Negli ultimi anni, la parola remigrazione è entrata progressivamente nel dibattito italiano in materia migratoria e identitaria.
Essa esprime un vissuto di insicurezza, di frustrazione normativa e di domanda non soddisfatta di regole e integrazione.
Nel mio precedente contributo «Remigrazione è futile. Serve un nuovo paradigma: Integrazione o ReImmigrazione» ho evidenziato come le politiche migratorie attuali mostrino limiti strutturali.
Con l’articolo «ReImmigrazione non è Remigrazione: serve chiarezza» ho sottolineato che è fondamentale distinguere tra i due termini, perché rischiano di essere usati come sinonimi quando invece appartengono a logiche diverse.
Ora propongo di integrare queste riflessioni nell’ottica che la remigrazione rappresenti una reazione, mentre la ReImmigrazione si inscrive in un sistema giuridico.
Remigrazione come Reazione
La remigrazione può essere vista come una risposta spontanea dello spazio sociale alla percezione che le regole dell’immigrazione non funzionino o non siano sufficiently efficaci. Non è di per sé un programma strutturato: è un segnale, un richiamo, una domanda di cambiamento.
Nel pezzo del 12 aprile 2025 ho scritto che:
«Il termine è ormai associato a proposte radicali e identitarie … In questo contesto può nascere confusione con il concetto di ReImmigrazione …»
Ciò significa che la remigrazione, pur legittima come segnale di bisogno, deve essere interpretata correttamente: come reazione, non come punto d’arrivo.
È essenziale riconoscere che la reazione non costruisce da sola: necessita un ambito di regole, verifica e normativa. Altrimenti rimane puramente espressiva.
ReImmigrazione come Sistema
La ReImmigrazione, diversamente, è concepita come un paradigma giuridico riformista — non una semplice risposta politica o ideologica.
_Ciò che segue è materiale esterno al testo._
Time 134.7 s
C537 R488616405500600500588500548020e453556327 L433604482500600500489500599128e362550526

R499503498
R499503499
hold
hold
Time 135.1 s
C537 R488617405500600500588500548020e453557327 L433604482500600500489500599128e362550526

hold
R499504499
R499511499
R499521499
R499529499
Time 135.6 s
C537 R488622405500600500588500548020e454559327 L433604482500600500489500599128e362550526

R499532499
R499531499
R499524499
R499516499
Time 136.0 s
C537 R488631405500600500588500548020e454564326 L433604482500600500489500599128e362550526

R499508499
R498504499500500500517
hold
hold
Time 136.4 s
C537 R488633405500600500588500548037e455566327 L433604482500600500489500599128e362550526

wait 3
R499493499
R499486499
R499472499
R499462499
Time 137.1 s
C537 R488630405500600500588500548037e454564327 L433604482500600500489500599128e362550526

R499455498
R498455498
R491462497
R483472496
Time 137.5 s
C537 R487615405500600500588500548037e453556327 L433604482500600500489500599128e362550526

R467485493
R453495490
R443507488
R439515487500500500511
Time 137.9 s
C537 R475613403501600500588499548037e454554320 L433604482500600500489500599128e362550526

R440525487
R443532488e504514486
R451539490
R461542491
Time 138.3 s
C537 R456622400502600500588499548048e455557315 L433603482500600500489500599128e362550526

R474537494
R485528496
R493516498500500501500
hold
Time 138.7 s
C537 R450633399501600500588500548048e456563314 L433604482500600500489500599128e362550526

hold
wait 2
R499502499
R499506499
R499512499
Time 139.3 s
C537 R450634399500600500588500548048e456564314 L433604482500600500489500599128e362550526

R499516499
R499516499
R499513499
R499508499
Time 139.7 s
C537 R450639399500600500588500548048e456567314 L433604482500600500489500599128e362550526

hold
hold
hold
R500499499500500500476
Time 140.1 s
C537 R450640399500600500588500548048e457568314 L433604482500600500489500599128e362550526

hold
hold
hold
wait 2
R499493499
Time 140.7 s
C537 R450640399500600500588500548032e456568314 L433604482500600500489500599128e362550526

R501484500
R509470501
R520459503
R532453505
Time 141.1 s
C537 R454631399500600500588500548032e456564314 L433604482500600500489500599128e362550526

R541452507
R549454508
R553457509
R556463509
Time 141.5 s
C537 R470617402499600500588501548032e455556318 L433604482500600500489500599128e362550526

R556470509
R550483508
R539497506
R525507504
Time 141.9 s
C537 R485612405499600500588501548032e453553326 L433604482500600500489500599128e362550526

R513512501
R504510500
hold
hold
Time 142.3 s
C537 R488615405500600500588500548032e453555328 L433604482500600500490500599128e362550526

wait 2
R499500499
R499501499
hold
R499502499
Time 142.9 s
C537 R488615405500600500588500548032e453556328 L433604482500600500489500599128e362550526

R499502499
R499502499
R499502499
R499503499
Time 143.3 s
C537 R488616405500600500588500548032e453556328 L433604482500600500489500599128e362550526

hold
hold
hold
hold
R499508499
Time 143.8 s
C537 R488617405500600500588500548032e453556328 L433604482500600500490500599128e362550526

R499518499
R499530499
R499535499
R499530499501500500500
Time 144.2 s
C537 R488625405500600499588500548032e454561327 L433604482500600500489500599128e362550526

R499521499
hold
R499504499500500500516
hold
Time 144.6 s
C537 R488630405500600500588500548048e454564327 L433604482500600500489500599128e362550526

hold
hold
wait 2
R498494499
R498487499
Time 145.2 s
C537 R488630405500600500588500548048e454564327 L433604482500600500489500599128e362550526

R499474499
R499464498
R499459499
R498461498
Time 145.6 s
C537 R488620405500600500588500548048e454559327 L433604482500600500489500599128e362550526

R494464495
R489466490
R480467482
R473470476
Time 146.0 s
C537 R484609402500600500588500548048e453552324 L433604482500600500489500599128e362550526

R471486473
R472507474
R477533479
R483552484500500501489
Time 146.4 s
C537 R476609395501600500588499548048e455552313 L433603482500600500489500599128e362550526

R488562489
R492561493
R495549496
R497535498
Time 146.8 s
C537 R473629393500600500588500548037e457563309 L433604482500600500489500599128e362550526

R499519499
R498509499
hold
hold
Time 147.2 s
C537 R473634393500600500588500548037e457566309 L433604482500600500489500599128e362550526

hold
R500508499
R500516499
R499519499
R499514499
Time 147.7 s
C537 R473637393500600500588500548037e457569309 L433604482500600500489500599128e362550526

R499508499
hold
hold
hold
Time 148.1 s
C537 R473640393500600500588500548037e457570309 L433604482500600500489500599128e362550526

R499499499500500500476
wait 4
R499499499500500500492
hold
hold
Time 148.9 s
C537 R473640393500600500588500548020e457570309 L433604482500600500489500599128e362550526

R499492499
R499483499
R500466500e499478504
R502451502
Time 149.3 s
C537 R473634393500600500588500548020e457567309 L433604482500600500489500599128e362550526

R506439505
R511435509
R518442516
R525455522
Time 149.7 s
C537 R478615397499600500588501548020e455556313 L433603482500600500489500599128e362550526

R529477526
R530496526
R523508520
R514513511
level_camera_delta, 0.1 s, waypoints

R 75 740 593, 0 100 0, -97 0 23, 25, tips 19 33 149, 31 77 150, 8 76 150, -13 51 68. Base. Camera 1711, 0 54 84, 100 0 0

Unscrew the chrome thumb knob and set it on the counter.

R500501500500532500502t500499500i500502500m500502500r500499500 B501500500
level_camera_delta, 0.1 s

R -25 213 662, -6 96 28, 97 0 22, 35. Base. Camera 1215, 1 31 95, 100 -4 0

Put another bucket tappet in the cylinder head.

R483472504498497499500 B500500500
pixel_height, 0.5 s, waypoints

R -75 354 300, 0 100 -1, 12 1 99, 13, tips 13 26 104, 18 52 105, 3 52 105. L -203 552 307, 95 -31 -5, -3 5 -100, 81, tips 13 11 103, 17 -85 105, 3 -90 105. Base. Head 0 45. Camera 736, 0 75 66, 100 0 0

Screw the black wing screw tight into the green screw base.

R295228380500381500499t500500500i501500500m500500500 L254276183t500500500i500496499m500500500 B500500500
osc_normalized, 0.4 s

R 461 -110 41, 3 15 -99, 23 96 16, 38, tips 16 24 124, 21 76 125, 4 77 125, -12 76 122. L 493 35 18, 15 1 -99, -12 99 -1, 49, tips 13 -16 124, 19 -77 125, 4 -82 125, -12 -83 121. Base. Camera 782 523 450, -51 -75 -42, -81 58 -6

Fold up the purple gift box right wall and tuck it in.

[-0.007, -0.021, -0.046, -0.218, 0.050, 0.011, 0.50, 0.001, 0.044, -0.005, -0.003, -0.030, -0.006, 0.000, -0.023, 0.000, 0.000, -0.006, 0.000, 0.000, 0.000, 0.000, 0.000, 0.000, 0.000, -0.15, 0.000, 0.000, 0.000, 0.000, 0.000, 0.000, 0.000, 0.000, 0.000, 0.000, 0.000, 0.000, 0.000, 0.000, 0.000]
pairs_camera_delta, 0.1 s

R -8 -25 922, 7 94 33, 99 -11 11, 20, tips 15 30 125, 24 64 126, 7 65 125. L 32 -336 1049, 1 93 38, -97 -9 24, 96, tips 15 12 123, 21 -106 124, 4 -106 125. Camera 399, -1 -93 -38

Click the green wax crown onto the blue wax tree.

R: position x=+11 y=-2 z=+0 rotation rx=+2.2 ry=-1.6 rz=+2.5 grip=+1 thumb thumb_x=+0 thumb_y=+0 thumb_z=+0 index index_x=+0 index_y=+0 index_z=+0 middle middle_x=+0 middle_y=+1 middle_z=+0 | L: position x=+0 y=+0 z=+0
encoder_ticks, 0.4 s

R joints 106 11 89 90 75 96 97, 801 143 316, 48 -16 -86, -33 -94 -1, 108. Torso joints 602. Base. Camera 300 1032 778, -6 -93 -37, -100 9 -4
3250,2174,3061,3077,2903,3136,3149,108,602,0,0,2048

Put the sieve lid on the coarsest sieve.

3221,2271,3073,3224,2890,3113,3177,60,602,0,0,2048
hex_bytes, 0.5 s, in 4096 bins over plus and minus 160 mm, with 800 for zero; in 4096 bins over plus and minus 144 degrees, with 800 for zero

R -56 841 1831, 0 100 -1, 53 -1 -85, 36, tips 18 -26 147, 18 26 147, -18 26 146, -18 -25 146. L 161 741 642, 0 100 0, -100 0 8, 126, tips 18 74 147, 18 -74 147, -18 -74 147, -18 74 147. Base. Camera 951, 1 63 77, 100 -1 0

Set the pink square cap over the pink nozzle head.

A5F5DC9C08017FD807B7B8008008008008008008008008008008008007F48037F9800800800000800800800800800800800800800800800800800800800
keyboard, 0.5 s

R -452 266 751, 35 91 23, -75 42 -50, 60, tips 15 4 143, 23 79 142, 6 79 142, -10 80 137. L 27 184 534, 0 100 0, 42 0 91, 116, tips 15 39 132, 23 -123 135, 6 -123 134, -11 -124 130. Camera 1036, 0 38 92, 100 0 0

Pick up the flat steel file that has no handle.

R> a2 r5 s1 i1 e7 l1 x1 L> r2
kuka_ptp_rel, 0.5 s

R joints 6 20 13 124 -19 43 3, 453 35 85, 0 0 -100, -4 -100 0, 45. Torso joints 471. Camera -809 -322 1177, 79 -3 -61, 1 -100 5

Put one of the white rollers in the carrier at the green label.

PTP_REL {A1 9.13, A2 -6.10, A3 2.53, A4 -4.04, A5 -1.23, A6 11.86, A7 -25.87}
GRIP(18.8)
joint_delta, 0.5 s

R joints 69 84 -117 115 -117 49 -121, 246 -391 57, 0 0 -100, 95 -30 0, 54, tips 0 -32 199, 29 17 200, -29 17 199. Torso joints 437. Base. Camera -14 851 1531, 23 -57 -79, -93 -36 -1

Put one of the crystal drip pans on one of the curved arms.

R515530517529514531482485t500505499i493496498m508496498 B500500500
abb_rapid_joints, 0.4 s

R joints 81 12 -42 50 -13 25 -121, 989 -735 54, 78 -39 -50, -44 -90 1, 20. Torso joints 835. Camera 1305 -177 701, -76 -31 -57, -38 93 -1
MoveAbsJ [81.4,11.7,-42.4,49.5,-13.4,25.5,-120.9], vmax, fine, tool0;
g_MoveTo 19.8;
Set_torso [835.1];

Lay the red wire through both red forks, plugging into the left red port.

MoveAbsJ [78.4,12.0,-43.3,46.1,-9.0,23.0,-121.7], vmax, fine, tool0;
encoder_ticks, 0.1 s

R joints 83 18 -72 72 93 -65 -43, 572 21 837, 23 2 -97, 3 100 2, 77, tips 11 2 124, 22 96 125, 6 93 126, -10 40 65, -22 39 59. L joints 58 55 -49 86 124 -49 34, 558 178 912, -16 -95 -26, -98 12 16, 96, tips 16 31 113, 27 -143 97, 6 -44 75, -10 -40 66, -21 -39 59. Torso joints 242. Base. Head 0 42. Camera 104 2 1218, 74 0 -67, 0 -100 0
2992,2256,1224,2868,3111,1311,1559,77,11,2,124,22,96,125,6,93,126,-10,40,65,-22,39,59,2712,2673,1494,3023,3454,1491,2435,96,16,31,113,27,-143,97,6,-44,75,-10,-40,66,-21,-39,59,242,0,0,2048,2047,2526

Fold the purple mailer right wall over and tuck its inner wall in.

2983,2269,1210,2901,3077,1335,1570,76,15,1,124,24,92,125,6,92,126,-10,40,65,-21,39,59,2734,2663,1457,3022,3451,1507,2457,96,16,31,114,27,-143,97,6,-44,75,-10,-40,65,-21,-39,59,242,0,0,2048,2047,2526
Nel contributo «ReImmigrazione non è Remigrazione» ho chiarito che:
«Non si parla di deportazioni né di discriminazioni etniche, ma di responsabilità».
E ancora:
«ReImmigrazione nasce all’interno di una proposta riformista che vuole superare tanto l’accoglienza incondizionata quanto il rigetto indiscriminato».
La ReImmigrazione stabilisce che la permanenza dello straniero nel Paese sia legata a un impegno concreto di integrazione — lavoro, lingua, rispetto delle regole — e che la mancata realizzazione di tale impegno possa dar luogo a un percorso regolato di uscita (re-immigrazione), all’interno del diritto e non al di fuori.
In questo senso, la ReImmigrazione non è una mera alternativa politica, ma un sistema di governance giuridica, che bilancia diritti e doveri in un’ottica europea.
Dal segnale al sistema
La distinzione tra remigrazione e ReImmigrazione non è dunque di ordine narrativo, ma operativo:
- La remigrazione segnala che c’è una domanda non soddisfatta di ordine, regole e integrazione.
- La ReImmigrazione propone come rispondere attraverso un sistema giuridico che dà forma, contenuto e verifica al concetto di integrazione e permanenza.
In altri termini: la reazione (remigrazione) attiva la consapevolezza; il sistema (ReImmigrazione) fornisce l’architettura.
Pur segnalando criticità o punti di inattivazione normativa, il paradigma ReImmigrazione non difende la reazione fine a se stessa, ma punta a trasformarla in ordine giuridico.
Per questo motivo è cruciale chiarire la differenza tra i termini: evitare che la ReImmigrazione venga assorbita in una retorica puramente politica o identitaria della remigrazione.
Conclusione
La remigrazione è la reazione che indica che qualcosa non funziona.
La ReImmigrazione è il sistema che può farlo funzionare, nel rispetto dell’ordinamento e della comunità nazionale ed europea.
Il paradigma che propongo non è politico-partitico, ma giuridico: non si schiera, ma propone.
È tempo di andare oltre la reazione e costruire il sistema.